Social, Economic, and Sustainable Issues
The opening of this specialized treatment center brought a new crucial capability in cancer care to the Dallas/ Fort Worth Metroplex. For adult patients, pencil-beam proton therapy generally means fewer side effects and a better quality of life. For the pediatric patient, the benefits are even more striking, reducing the risks of secondary cancer over the patient’s lifespan.
The overall design team combined efforts to reduce the carbon footprint of construction materials and operations, leading to designation as the first LEED® certified stand-alone proton therapy center in the United States.

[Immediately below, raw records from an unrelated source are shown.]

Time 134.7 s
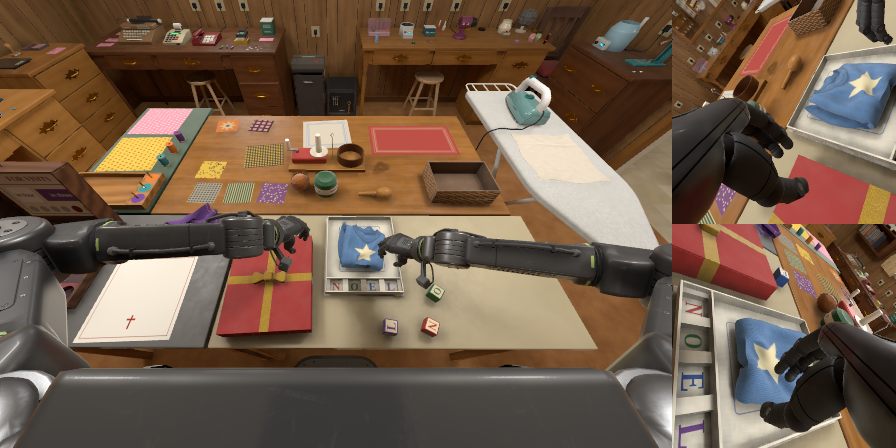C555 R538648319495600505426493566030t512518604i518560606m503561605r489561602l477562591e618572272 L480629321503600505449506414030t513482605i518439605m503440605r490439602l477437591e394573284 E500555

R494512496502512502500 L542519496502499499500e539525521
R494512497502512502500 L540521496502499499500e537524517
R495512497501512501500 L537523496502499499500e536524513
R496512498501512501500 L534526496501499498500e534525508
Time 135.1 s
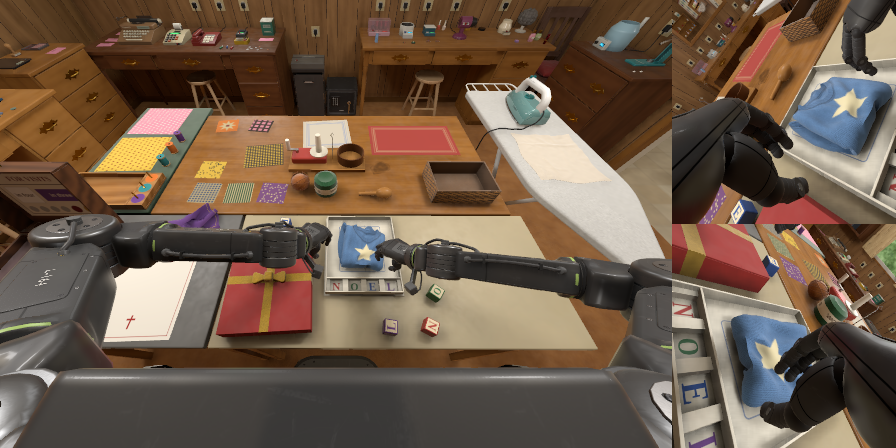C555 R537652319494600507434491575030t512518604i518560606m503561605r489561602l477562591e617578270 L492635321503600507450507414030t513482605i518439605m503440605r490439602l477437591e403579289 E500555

Most importantly, the Metroplex is no longer America’s largest metropolitan area without a proton therapy center. Thanks to the success of this facility, resident patients and their loved ones don’t have to travel to Houston or Oklahoma City; they can get this often life-saving treatment locally, benefitting both individual patients and the overall health of the community.
Complexity
The Texas Center for Proton Therapy presented a complex, inter-woven set of criteria that the structural engineer had to tackle simultaneously and interactively, developing concepts that were repeatedly tested against the needs of each constituent as well as the budget and schedule. The structure (including maze walls) is geometrically complex in three dimensions. To properly model and clearly understand the stress and movement interactions of the heavy equipment and maze walls atop the hybrid foundation system and the supporting soils presented a complex technical soil-structure interaction challenge.

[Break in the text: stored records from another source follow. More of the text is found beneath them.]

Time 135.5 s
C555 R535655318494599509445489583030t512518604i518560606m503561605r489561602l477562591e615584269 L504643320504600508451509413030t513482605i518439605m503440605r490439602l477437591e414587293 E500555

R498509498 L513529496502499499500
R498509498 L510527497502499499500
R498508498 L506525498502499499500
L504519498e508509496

Protecting users and patients from stray proton beams demanded a shielding system of concrete walls and strategically located steel plates that were designed by the physicist, tuned by the structural engineer, and integrated throughout the facility. In addition to the normal coordination and interaction with the owner, architect, MEP engineer, and civil engineer, Walter P Moore repeatedly interfaced with the geotechnical engineer, the physicist, the equipment manufacturer, and the contractor to work out solutions at both grand and micro scales.
Outcomes
By carefully listening to the project stakeholders and responding with integrated, well-considered solutions, the structural engineer was key to the successful completion of this important project. The cyclotron was installed and calibrated with a minimum of unexpected challenges and in turn, the Center became operational several months earlier than planned, almost unheard of for this type of complex facility. It was delivered on budget and has met or exceeded every project goal. The facility has been welcomed by the community and is operating near its capacity of 100 patients per day.